En efecto, las necesidades de las hijas comunes han de ser entendidas en los términos del artículo 142 del Código Civil, a cuyo tenor:

"Se entiende por alimentos todo lo que es indispensable para el sustento, habitación, vestido y asistencia médica.

Los alimentos comprenden también la educación e instrucción del alimentista mientras sea menor de edad y aún después, cuando no haya terminado su formación por causa que no le sea imputable.

Entre los alimentos se incluirán los gastos de embarazo y parto, en cuanto no estén cubiertos de otro modo."

Conforme a dicho precepto, las necesidades de Purificacion y Regina no resultan por ningún motivo superiores a las de cualquier persona de sus mismas edades, en estado de sanidad, de donde partimos de las generales corrientes, cuando los gastos más elevados en que suele incurrirse para los hijos son los educativos, los que en este caso son módicos al venir escolarizadas las menores en centro de enseñanza pública, con la consiguiente moderación del coste, si bien consideramos los imputables a comedor escolar, uniformidad y otras ropas de colegio y deportivas, libros y material escolar, excursiones y salidas que se proyecten por el centro...etc.

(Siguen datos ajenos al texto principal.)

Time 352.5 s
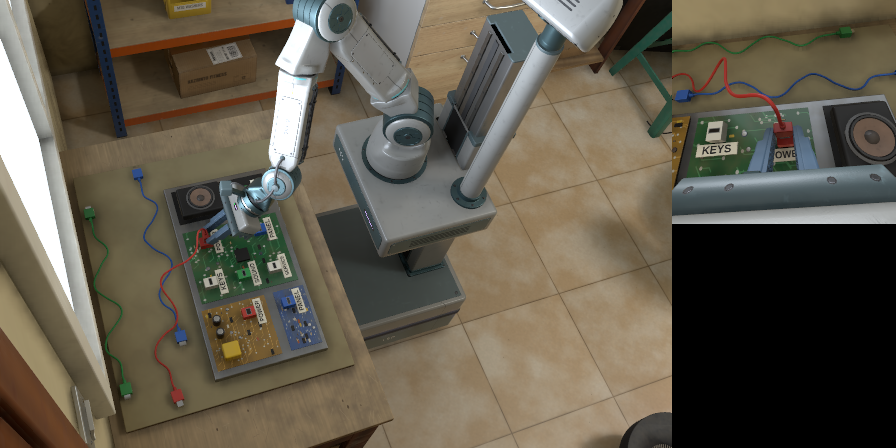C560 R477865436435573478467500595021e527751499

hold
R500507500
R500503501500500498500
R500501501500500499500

El concepto de alimentos no se agota en dicha formación, sino que es más amplio, pues habrán de computarse los gastos precisos para alimentación en el aspecto meramente nutricional, vestido, calzado, higiene, ocio, médico y medicinas corrientes, en lo que no constituya extraordinario y no venga cubierto por el sistema sanitario público de la Seguridad Social, así como alojamiento, en el que se engloban los de suministros y demás de mantenimiento de la vivienda que se ocupe, si bien estos en promedio y a prorrata, en función del número de moradores, pues en los mismos participa igualmente la madre.

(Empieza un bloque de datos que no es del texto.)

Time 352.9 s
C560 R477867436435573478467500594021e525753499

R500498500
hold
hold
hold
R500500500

Llegado este punto no puede dejar de mencionarse que en este caso la aportación paterna no se limita a lo meramente económico, puesto que lo hace igualmente con la vivienda en la que se da cobertura a la básica necesidad por hijas y madre, como custodio, en cuya titularidad esta no participa en absoluto.

Es modulada la contribución fijada en la instancia a todas las vistas necesidades, entendidas conforme definición que de las mismas nos ofrece el Código, en función del nivel de vida de la concreta familia que nos ocupa, no elevada en este caso.

La capacidad económica del no custodio, su caudal y medios, han sido correctamente evaluados por el Juez de origen, a la vista de sus recibos de nómina o salario (documentos obrantes a los folios 22 a 28 de las actuaciones, a los que nos remitimos y damos por reproducidos en aras a la brevedad), en los que, por cierto, se contemplan en las más elevadas horas extras y días festivos, cuya realización no depende en exclusiva de la voluntad del operario, sino de las necesidades productivas y facultades directivas y de organización de la empresa a la que preste sus servicios.

Con dichos emolumentos no solo habrá de abonar las pensiones que nos ocupan, sino también atender con igual suficiencia y dignidad el propio sustento.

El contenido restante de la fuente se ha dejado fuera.